Univ. Grenoble Alpes, CNRS, Grenoble INP, TIMC-IMAG, 38000, Grenoble, France.
Department of Digestive Surgery, CHU de Grenoble, 38000, Grenoble, France.
Int J Comput Assist Radiol Surg. 2020 Jan;15(1):59-67. doi: 10.1007/s11548-019-02072-3. Epub 2019 Oct 31.
Evaluating the quality of surgical procedures is a major concern in minimally invasive surgeries. We propose a bottom-up approach based on the study of Sleeve Gastrectomy procedures, for which we analyze what we assume to be an important indicator of the surgical expertise: the exposure of the surgical scene. We first aim at predicting this indicator with features extracted from the laparoscopic video feed, and second to analyze how the extracted features describing the surgical practice influence this indicator. METHOD : Twenty-nine patients underwent Sleeve Gastrectomy performed by two confirmed surgeons in a monocentric study. Features were extracted from spatial and procedural annotations of the videos, and an expert surgeon evaluated the quality of the surgical exposure at specific instants. The features were used as input of a classifier (linear discriminant analysis followed by a support vector machine) to predict the expertise indicator. Features selected in different configurations of the algorithm were compared to understand their relationships with the surgical exposure and the surgeon's practice. RESULTS : The optimized algorithm giving the best performance used spatial features as input ([Formula: see text]). It also predicted equally the two classes of the indicator, despite their strong imbalance. Analyzing the selection of input features in the algorithm allowed a comparison of different configurations of the algorithm and showed a link between the surgical exposure and the surgeon's practice. CONCLUSION : This preliminary study validates that a prediction of the surgical exposure from spatial features is possible. The analysis of the clusters of feature selected by the algorithm also shows encouraging results and potential clinical interpretations.

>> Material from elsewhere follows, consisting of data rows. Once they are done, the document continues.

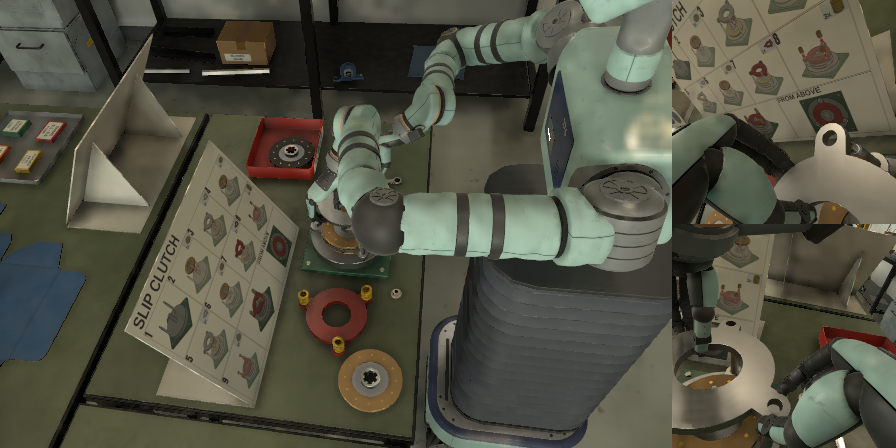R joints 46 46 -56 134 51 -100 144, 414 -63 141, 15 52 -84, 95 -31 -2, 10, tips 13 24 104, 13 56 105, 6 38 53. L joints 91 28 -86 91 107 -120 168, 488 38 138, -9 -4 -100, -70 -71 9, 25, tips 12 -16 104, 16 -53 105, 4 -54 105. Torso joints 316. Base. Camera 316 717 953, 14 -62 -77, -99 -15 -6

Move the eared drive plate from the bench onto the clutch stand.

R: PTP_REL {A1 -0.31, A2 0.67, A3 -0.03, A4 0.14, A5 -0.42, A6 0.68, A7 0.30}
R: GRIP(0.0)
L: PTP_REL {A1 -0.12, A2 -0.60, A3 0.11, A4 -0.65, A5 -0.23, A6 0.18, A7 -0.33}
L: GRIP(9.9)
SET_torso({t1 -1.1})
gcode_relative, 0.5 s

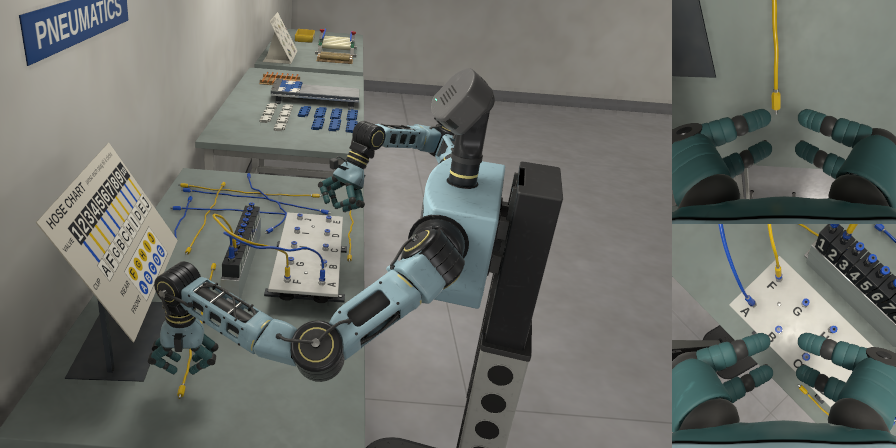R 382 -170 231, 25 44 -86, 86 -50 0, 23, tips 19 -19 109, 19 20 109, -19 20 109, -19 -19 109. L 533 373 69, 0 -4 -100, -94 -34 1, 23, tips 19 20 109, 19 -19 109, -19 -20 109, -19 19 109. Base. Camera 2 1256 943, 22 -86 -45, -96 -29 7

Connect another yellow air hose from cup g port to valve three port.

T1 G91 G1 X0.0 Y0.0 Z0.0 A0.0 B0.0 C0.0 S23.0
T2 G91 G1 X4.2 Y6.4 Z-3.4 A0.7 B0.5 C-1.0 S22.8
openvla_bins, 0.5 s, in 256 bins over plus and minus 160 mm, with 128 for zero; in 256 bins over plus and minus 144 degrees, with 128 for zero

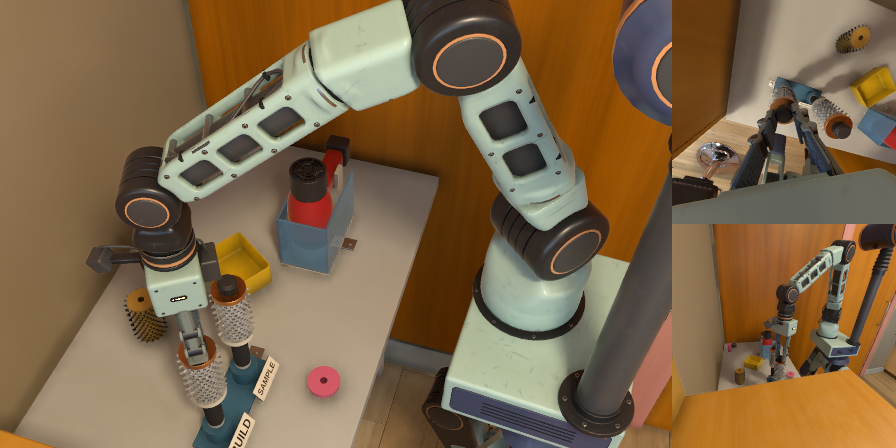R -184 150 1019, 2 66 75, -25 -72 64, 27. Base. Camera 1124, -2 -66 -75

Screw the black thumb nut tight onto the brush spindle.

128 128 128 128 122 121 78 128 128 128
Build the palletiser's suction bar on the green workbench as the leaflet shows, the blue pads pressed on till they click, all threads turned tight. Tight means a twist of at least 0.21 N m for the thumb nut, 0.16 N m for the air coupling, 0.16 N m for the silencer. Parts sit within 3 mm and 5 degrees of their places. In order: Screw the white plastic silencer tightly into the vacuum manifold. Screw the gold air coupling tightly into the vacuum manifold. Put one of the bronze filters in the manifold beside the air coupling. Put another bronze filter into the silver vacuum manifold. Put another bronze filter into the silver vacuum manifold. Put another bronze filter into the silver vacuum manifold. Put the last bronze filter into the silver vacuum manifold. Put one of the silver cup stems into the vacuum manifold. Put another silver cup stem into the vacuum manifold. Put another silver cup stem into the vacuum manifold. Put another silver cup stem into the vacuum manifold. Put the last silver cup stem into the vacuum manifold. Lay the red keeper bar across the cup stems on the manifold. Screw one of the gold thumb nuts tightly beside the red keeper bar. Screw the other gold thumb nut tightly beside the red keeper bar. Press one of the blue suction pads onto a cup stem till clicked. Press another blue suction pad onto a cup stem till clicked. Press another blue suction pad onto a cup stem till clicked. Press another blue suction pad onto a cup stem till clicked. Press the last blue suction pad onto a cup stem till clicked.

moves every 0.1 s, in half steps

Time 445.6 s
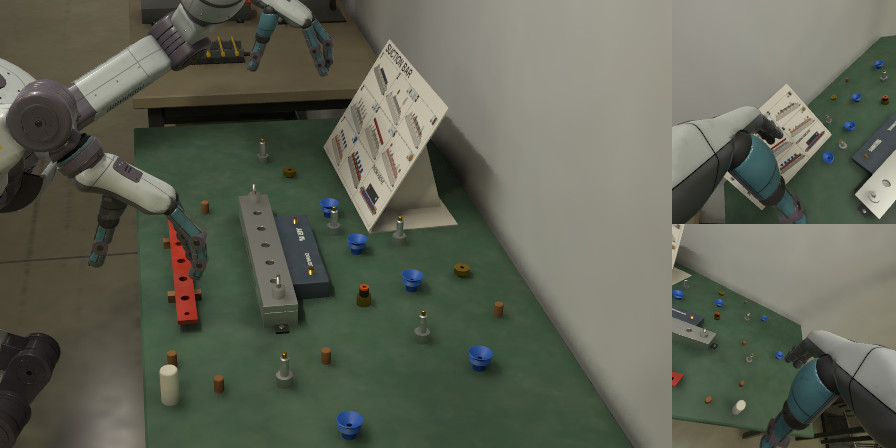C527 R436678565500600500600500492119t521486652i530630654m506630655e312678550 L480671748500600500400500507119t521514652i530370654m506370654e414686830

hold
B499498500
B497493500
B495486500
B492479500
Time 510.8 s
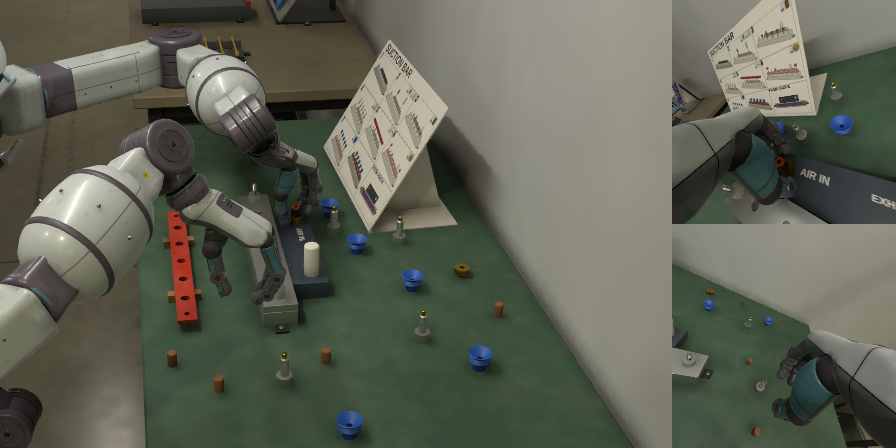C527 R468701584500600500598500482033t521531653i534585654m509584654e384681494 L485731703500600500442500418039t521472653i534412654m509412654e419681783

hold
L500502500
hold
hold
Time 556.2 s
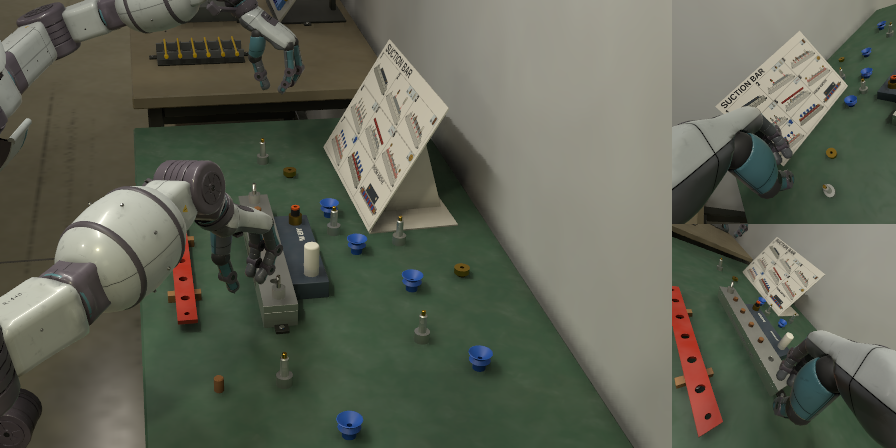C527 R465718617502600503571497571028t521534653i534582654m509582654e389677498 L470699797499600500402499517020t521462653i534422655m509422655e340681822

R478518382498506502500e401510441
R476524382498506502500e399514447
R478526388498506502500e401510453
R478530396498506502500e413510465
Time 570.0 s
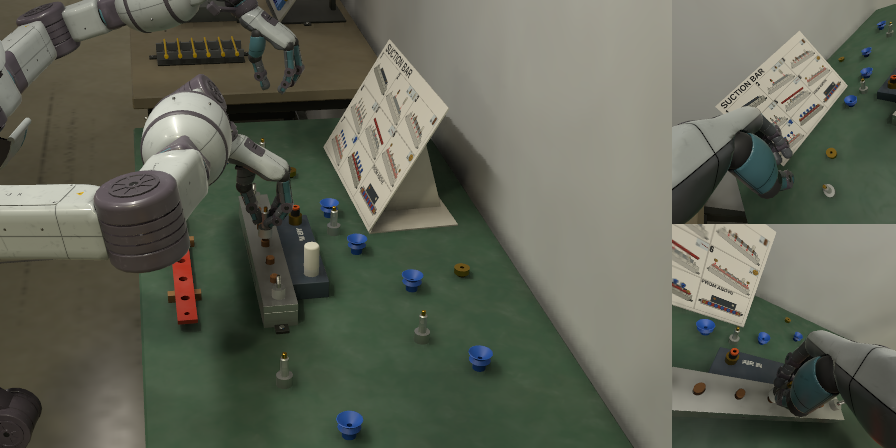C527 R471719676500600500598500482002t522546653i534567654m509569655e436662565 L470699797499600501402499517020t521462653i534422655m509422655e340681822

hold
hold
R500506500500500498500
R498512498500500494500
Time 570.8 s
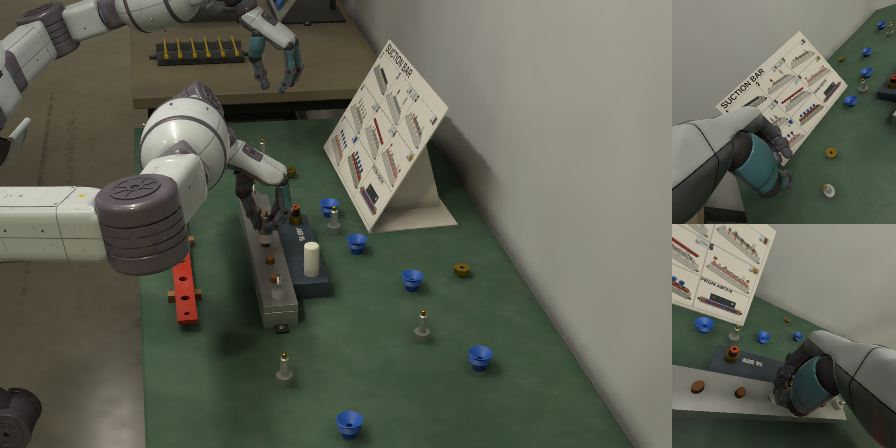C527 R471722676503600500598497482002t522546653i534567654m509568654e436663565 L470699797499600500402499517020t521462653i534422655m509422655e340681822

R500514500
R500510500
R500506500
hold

评估微创手术过程的质量是一个主要关注点。我们提出了一种基于 Sleeve Gastrectomy 手术研究的自下而上的方法,我们分析了我们认为是手术专业知识的一个重要指标:手术场景的暴露。我们首先旨在使用从腹腔镜视频馈送中提取的特征来预测该指标,其次分析描述手术实践的提取特征如何影响该指标。
在一项单中心研究中,29 名患者接受了由两位经验丰富的外科医生进行的 Sleeve Gastrectomy 手术。从视频的空间和程序注释中提取特征,并由一位专家外科医生在特定时刻评估手术暴露的质量。特征被用作分类器(线性判别分析后接支持向量机)的输入,以预测专业指标。比较了在算法不同配置中选择的特征,以了解它们与手术暴露和外科医生实践的关系。
性能最佳的优化算法使用空间特征作为输入([公式:见正文])。尽管指标的两个类别严重不平衡,但它也能同样准确地预测。分析算法中输入特征的选择,可以比较算法的不同配置,并显示手术暴露与外科医生实践之间的联系。
这项初步研究验证了从空间特征预测手术暴露是可能的。算法选择的特征簇的分析也显示了有希望的结果和潜在的临床解释。